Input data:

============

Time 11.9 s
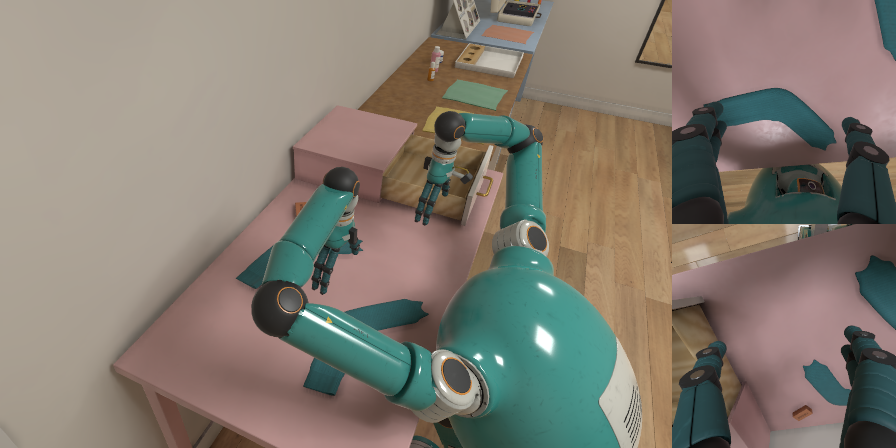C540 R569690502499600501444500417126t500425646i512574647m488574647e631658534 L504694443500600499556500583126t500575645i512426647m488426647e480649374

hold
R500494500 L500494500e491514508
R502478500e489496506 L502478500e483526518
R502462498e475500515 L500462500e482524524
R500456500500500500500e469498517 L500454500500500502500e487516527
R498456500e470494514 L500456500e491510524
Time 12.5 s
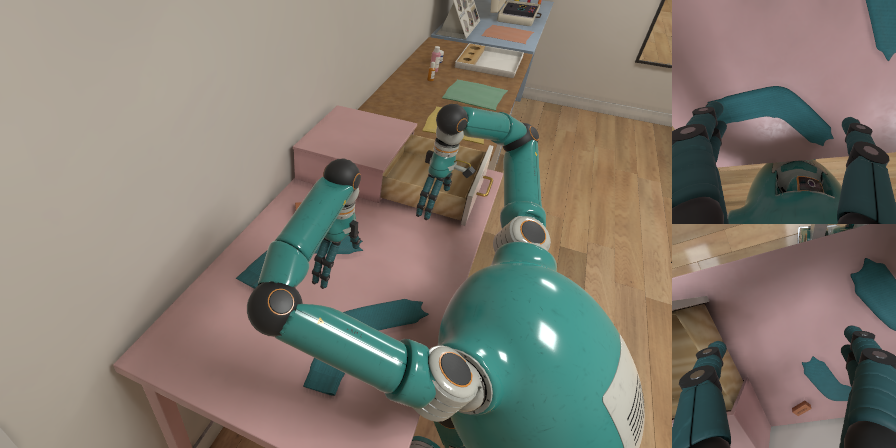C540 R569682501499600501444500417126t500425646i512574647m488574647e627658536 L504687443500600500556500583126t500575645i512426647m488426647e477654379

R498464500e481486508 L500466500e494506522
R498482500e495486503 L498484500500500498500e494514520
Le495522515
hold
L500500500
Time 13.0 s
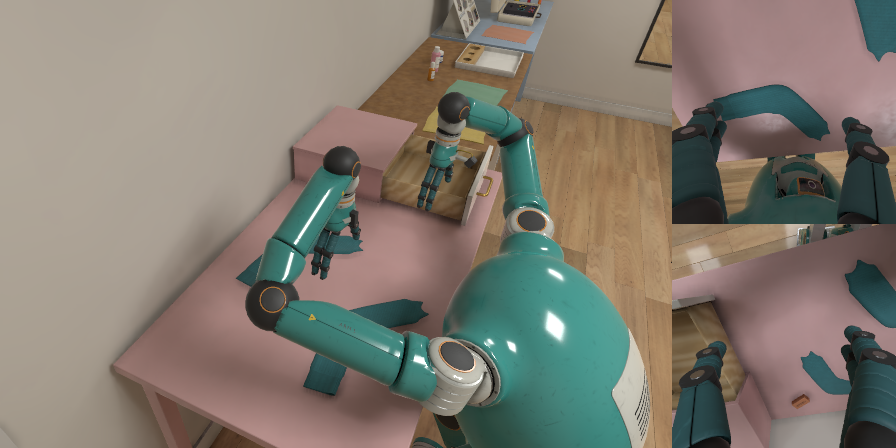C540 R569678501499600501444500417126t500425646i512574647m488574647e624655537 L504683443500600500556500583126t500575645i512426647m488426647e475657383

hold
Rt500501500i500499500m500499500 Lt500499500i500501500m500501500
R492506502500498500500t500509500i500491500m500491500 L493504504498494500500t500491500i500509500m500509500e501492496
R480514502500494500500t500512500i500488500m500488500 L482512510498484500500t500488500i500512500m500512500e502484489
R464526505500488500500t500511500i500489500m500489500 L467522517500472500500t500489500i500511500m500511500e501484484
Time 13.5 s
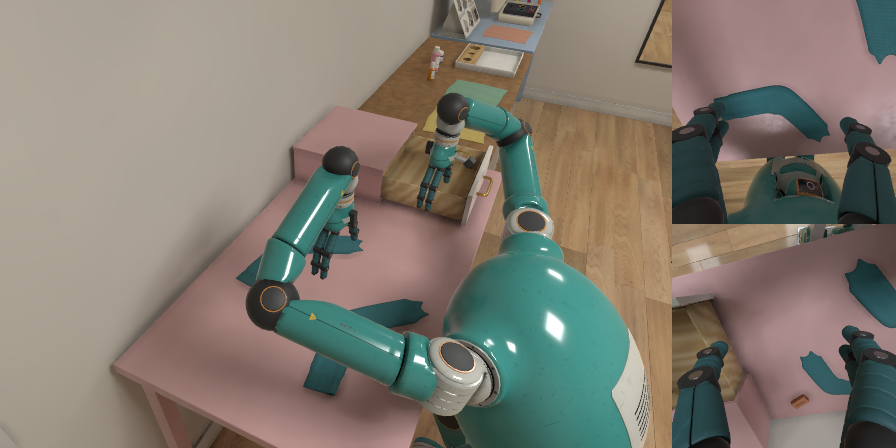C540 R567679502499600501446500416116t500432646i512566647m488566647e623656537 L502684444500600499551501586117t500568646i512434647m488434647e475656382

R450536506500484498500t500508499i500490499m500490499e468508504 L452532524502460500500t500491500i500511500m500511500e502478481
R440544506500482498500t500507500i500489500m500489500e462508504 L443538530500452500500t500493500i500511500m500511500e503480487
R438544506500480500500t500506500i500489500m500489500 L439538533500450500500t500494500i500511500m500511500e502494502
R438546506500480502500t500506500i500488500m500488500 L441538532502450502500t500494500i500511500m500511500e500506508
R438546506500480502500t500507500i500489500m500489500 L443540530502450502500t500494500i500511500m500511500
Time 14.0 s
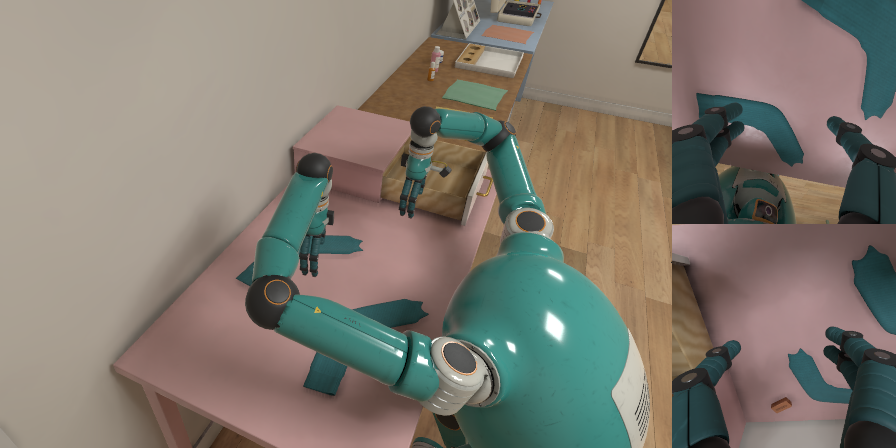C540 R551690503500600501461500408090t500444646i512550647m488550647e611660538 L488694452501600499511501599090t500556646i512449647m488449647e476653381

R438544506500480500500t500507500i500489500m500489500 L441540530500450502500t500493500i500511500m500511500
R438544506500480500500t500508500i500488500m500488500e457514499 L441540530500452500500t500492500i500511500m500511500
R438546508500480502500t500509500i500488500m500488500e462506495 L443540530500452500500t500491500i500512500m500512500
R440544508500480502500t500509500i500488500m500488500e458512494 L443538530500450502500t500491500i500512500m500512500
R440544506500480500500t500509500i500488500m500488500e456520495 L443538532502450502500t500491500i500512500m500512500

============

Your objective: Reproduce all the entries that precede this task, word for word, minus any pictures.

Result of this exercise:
Time 11.9 s
C540 R569690502499600501444500417126t500425646i512574647m488574647e631658534 L504694443500600499556500583126t500575645i512426647m488426647e480649374

hold
R500494500 L500494500e491514508
R502478500e489496506 L502478500e483526518
R502462498e475500515 L500462500e482524524
R500456500500500500500e469498517 L500454500500500502500e487516527
R498456500e470494514 L500456500e491510524
Time 12.5 s
C540 R569682501499600501444500417126t500425646i512574647m488574647e627658536 L504687443500600500556500583126t500575645i512426647m488426647e477654379

R498464500e481486508 L500466500e494506522
R498482500e495486503 L498484500500500498500e494514520
Le495522515
hold
L500500500
Time 13.0 s
C540 R569678501499600501444500417126t500425646i512574647m488574647e624655537 L504683443500600500556500583126t500575645i512426647m488426647e475657383

hold
Rt500501500i500499500m500499500 Lt500499500i500501500m500501500
R492506502500498500500t500509500i500491500m500491500 L493504504498494500500t500491500i500509500m500509500e501492496
R480514502500494500500t500512500i500488500m500488500 L482512510498484500500t500488500i500512500m500512500e502484489
R464526505500488500500t500511500i500489500m500489500 L467522517500472500500t500489500i500511500m500511500e501484484
Time 13.5 s
C540 R567679502499600501446500416116t500432646i512566647m488566647e623656537 L502684444500600499551501586117t500568646i512434647m488434647e475656382

R450536506500484498500t500508499i500490499m500490499e468508504 L452532524502460500500t500491500i500511500m500511500e502478481
R440544506500482498500t500507500i500489500m500489500e462508504 L443538530500452500500t500493500i500511500m500511500e503480487
R438544506500480500500t500506500i500489500m500489500 L439538533500450500500t500494500i500511500m500511500e502494502
R438546506500480502500t500506500i500488500m500488500 L441538532502450502500t500494500i500511500m500511500e500506508
R438546506500480502500t500507500i500489500m500489500 L443540530502450502500t500494500i500511500m500511500
Time 14.0 s
C540 R551690503500600501461500408090t500444646i512550647m488550647e611660538 L488694452501600499511501599090t500556646i512449647m488449647e476653381

R438544506500480500500t500507500i500489500m500489500 L441540530500450502500t500493500i500511500m500511500
R438544506500480500500t500508500i500488500m500488500e457514499 L441540530500452500500t500492500i500511500m500511500
R438546508500480502500t500509500i500488500m500488500e462506495 L443540530500452500500t500491500i500512500m500512500
R440544508500480502500t500509500i500488500m500488500e458512494 L443538530500450502500t500491500i500512500m500512500
R440544506500480500500t500509500i500488500m500488500e456520495 L443538532502450502500t500491500i500512500m500512500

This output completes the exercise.